Время шло. По возвращении из Петербургских лагерей Достоевского производят в унтер-офицеры, а 27 декабря 40-го года – в портупей-юнкера. Но живет он другим: долгая разлука с Михаилом не охладила прежнюю пылкость дружбы, искренность сердечных отношений: «…приезжай скорее, милый друг мой, ради Бога, приезжай!.. Целые годы протекли со времени нашей разлуки… в тяжелом грустном одиночестве…» Федор в это время живет под впечатлением только появившегося, но уже прочитанного им «Героя нашего времени». «В самом деле, как грустна бывает жизнь твоя и как тягостны остальные ее мгновенья, когда человек, чувствуя свои заблуждения, сознавая в себе силы необъятные, видит, что они истрачены в деятельности ложной, в неестественности, в деятельности, недостойной для природы твоей: когда чувствуешь, что пламень душевный задавлен, потушен бог знает чем, когда сердце разорвано по клочкам, а отчего?
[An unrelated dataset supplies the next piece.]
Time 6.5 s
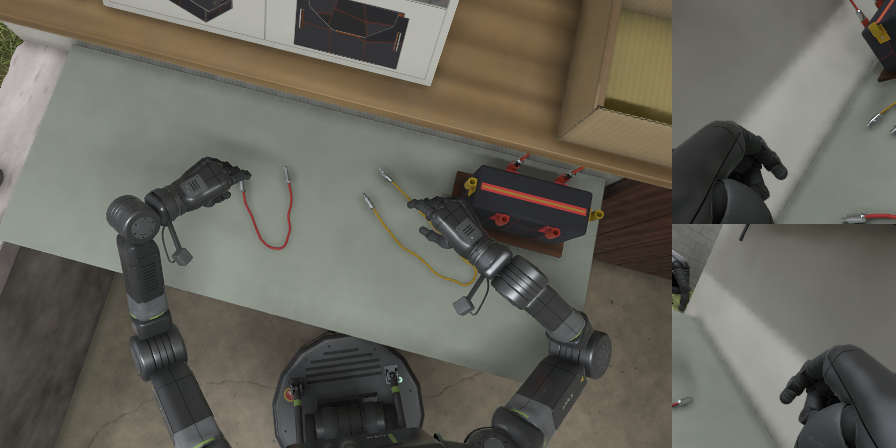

От жизни, достойной пигмея, а не великана, ребенка, а не человека».
В каждом письме к брату Федор подробно, страстно разбирает его драматические и поэтические опыты, советует, поддерживает, предостерегает, но нигде ни словом не поминает о собственных творческих мучениях.
В самом конце 40-го года Михаил приехал в Петербург для сдачи экзаменов на чин прапорщика полевых инженеров. Еще в сентябре он познакомил Федора со своим ревельским другом Александром Егоровичем Ризенкампфом, приехавшим в столицу поступать в Медико-хирургическую академию. Теперь каждую свободную минуту братья проводят вместе, нередко и с другом старшего. Много говорят о видах на будущее, о литературе, судьбе родных… Михаилу нужны деньги – решил жениться на ревельской немке Эмилии Дитмар, но ее родители, естественно, против брака с неимущим, бесперспективным инженером. Одна надежда на богатых родственников. И вскоре Михаил уезжает в Москву. Но родственники денег не дали, да еще и высмеяли его: «Поездка в Москву, – пишет он Федору, – сделала мне много вреда… Мне кажется, что я делаю глупость, что женюсь; но когда я смотрю на Эмилию, когда вижу в глазах этого ангела детскую радость, мне становится весело. Трудно мне будет, брат, особенно первый год, но что делать, как-нибудь перебьемся».
В Петербург он вернулся вместе с братом Андреем – пора и тому думать о дальнейшем образовании. Успешно сдав экзамены, Михаил наконец стал офицером, самостоятельным человеком. Пришло время для новой разлуки братьев. Накануне отъезда в Ревель Михаил устроил прощальный вечер, на который, кроме братьев, пригласил и Ризенкампфа. Михаил читал свои стихи, а Федор, радуясь новому сближению, впервые открылся ему в сокровенном – прочитал свои еще не законченные драмы: «Мария Стюарт», «Борис Годунов», «Жид Янкель». Рано утром 17 февраля 41-го года Михаил отбыл в Ревель, оставив на попечение Федора Андрея. А 5 августа Достоевский переводится приказом по училищу из кондукторов в полевые инженер-прапорщики с оставлением в Инженерном училище Для продолжения полного курса наук в нижнем офицерском классе.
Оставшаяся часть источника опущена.